Question #b3dab

1 Answer
Nov 14, 2017

#x# is either #1.729# or #-2.729#.

Explanation:

Use the rule of natural logarithms: #ln(a)+ln(b)=ln(a*b)#.

#ln(x-1) + ln(x+2) = 1#
#ln((x-1)*(x+2))=1#
#ln(x^2+x-2)=1#

We all know that #ln_x x=1#. Since the base here is #e#, and the equation is #ln_e (x^2+x-2)=1#, #e=x^2+x-2#.

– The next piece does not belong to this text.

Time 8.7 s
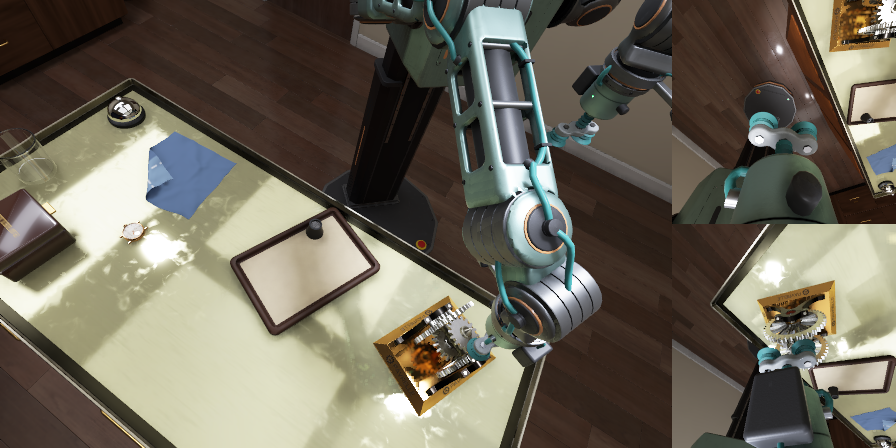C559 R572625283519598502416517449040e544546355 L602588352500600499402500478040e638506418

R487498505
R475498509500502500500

#x^2+x-2=e# (Take #e# as #2.718#)
#x^2+x-2=2.718#
#x^2+x-2-2.718=0#
#x^2+x-4.718=0#

Here, #a=1, b=1, c=-4.718#

Use the quadratic formula: #(-b+-sqrt(b^2-4ac))/(2a)#

Solve:

#(-1+-sqrt(1^2-4*1*-4.718))/(2)#

#(-1+-sqrt(1-4*-4.718))/(2)#

#(-1+-sqrt(1+18.872))/(2)#

#(-1+sqrt(19.872))/(2),(-1-sqrt(19.872))/(2)#

#(-1+4.458)/(2),(-1-4.458)/(2)#

#(3.458)/(2),(-5.458)/(2)#

#1.729,-2.729( 3 s.f.)#

So, #x# is either #1.729# or #-2.729#.